Optional readings will be suggested from this textbook throughout the course, and it covers approximately 70% of the material in the course. Available at the Stanford Bookstore. Copies on reserve at the Lane Medical Library and Math/CS library.

Other Recommended books that are more focused:

Kohane, I.S., Kho, A., Butte, A.J., Microarrays for an Integrative Genomics (Computational Molecular Biology). 2002, MIT Press. ISBN: 026211271X.

Durbin, R., Eddy, S.R., Krogh, A., Mitchison, G., Biological Sequence Analysis : Probabilistic Models of Proteins and Nucleic Acids. 1999, Cambridge Univ Pr. ISBN: 0521629713

Bourne, P.E., Weissig, H. (editors), Structural Bioinformatics. 2004, John Wiley & Sons. ISBN: 0471201995. This book is also available from the Wiley Interscience website at http://www3.interscience.wiley.com/cgi-bin/homepage/?isbn=0471721204 via the campus network.

Note on courses in computational biology: (top)

BMI 214 (also listed as CS 274) is this course. It has been taught since 1996 and is an introduction to representations and algorithms for analysis of sequence, structure and function. It requires programming skills and aims to give an understanding of the biological problems that arise, and how algorithms are developed to address them. It does not train students to be expert users of tools, but gives them an in-depth knowledge of some tools and a broad introduction to the technical issues in analysis of biological data.

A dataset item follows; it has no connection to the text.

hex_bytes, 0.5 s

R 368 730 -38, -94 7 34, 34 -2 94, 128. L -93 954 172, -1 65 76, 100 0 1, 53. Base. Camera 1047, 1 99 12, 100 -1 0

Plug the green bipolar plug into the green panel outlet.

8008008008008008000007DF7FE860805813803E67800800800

It is taught live on Tuesdays/Thursdays and is also on Stanford Online. Section is taught on Friday mornings.

Biochem 218 (also listed as BMI 231) is Doug Brutlag's course introducing computational molecular biology, also a number of years old. It is more geared towards gaining an expert understanding of existing tools and databases, and as such complements BMI 214 very nicely. There is no programming required. Most students take both eventually and learn a lot--even the areas where there is overlap are presented differently enough to round out one's understanding. For logistical reasons this course is also being taught on Tuesday/Thursday, and is on Stanford Online.

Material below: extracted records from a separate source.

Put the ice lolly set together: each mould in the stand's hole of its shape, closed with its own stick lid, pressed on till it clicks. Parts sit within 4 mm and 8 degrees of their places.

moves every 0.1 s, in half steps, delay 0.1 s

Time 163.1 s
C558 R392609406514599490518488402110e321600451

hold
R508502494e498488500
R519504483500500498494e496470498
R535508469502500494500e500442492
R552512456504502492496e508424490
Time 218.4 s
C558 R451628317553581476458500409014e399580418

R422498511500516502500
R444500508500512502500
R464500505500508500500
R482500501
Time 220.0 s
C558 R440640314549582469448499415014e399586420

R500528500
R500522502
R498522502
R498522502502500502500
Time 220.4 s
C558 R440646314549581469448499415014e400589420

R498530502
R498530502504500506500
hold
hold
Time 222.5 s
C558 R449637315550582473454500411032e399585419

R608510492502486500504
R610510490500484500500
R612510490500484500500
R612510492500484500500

CS 262 (Computational Genomics) is Serafim Batzoglou's course. It focuses principally on algorithms for sequence assembly, analysis and comparison. It will have a strong CS algorithms and data structures component, probably with an element of software engineering as well. It is likely to complement both courses, although in the future, about 1/3 of BMI 214 may overlap sufficiently to require coordination--the part about sequence and string analysis. The coordination has not been done as of now, however. It does not contain much on 3D structure computation and functional computing, judging from the syllabus. The course will be taught live. You should ask Prof. Batzoglou about his plans to offer it via Stanford Online.